Compose commands with jq:
# Count traces by status
pandaprobe traces list --limit 200 | jq '[.items[].status] | group_by(.) | map({status: .[0], count: length})'

# Find a failed trace and read its first error
ID=$(pandaprobe traces list --status ERROR --limit 1 | jq -r '.items[0].trace_id')
pandaprobe traces get "$ID" | jq '.spans[] | select(.error != null) | .error'

# Pull every score for a trace
pandaprobe evals scores get "$ID" | jq '.[] | {name, value, data_type}'

Output and exit codes

By default the CLI emits JSON: data goes to stdout, errors to stderr — so output pipes cleanly into jq. Pass --format table for human-readable tables.

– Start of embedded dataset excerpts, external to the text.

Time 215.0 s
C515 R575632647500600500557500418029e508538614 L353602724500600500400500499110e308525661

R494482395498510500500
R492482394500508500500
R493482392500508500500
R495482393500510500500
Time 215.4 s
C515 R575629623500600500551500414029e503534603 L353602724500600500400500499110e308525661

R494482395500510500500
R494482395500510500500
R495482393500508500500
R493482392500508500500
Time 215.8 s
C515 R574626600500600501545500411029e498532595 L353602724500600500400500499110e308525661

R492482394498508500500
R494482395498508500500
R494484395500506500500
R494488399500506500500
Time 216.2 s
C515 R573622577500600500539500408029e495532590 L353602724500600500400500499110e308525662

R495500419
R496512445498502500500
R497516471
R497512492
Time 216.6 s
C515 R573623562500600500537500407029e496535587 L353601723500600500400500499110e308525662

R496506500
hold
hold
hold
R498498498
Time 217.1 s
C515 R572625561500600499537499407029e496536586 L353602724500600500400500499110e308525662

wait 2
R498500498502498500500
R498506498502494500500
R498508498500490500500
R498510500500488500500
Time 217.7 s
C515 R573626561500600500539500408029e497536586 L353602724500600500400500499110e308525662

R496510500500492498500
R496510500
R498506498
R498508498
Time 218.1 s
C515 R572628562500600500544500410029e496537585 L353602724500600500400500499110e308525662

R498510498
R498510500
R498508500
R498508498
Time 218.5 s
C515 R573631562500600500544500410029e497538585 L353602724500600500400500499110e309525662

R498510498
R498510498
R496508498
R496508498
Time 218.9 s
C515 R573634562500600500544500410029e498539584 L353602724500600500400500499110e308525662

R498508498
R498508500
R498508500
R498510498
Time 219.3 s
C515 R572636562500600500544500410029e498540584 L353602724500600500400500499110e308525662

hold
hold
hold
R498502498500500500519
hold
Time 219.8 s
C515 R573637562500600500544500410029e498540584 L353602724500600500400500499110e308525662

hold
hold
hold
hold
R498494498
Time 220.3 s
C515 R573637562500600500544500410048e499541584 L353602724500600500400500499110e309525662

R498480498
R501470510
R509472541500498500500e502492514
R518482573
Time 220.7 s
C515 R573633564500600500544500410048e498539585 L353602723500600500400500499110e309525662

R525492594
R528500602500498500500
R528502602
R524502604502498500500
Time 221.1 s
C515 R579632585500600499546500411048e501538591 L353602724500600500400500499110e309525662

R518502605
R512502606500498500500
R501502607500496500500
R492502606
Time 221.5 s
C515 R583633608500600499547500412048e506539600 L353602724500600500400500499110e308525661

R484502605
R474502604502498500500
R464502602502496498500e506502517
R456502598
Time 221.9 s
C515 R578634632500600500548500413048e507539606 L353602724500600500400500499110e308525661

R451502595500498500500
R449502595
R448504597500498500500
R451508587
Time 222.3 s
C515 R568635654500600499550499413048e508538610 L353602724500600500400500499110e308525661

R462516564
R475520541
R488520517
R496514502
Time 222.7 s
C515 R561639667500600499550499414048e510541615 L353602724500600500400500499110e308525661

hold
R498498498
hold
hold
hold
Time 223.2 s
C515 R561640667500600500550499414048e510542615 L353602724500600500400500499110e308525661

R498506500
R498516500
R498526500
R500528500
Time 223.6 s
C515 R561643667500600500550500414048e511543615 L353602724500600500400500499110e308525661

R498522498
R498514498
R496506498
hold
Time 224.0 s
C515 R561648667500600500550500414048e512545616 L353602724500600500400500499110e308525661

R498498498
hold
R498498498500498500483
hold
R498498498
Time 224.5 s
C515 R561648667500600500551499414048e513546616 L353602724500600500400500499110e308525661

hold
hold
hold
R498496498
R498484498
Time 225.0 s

List commands return an items array plus a pagination block:
{
  "items": [ /* ... */ ],
  "pagination": { "total": 150, "limit": 20, "offset": 0 }
}
Errors are JSON objects on stderr:
{
  "error": {
    "code": "validation_error",
    "message": "invalid --status \"NOPE\": must be one of PENDING, RUNNING, COMPLETED, ERROR",
    "status": 422
  }
}
Exit codes are part of the contract:
CodeMeaning
0Success
1General error (network, decode, unexpected)
2Authentication/authorization error (401, 403)
3Not found (404)
4Validation error (bad flags, 400, 422)
5Other API error (other 4xx, 5xx)

Configuration reference

Values resolve in this order (highest to lowest): command-line flags → PANDAPROBE_* environment variables → ~/.pandaprobe/config.yaml → built-in defaults.
SettingFlagEnvironment variableConfig keyDefault
API key--api-keyPANDAPROBE_API_KEYapi_key
Project name--projectPANDAPROBE_PROJECT_NAMEproject_name
Endpoint--endpointPANDAPROBE_ENDPOINTendpointhttps://api.pandaprobe.com
Web app URL--auth-urlPANDAPROBE_AUTH_URLauth_urlhttps://app.pandaprobe.com
Output format--formatPANDAPROBE_FORMATformatjson
Timeout (seconds)PANDAPROBE_TIMEOUTtimeout30
Inspect the effective configuration (the API key is masked):
pandaprobe config show
Other global flags: --verbose and --debug (log HTTP details to stderr, key masked), --no-color, and --config <path> to use a non-default config file.

Shell completion

pandaprobe completion zsh  > "${fpath[1]}/_pandaprobe"
pandaprobe completion bash > /etc/bash_completion.d/pandaprobe
Supported shells: bash, zsh, fish, powershell.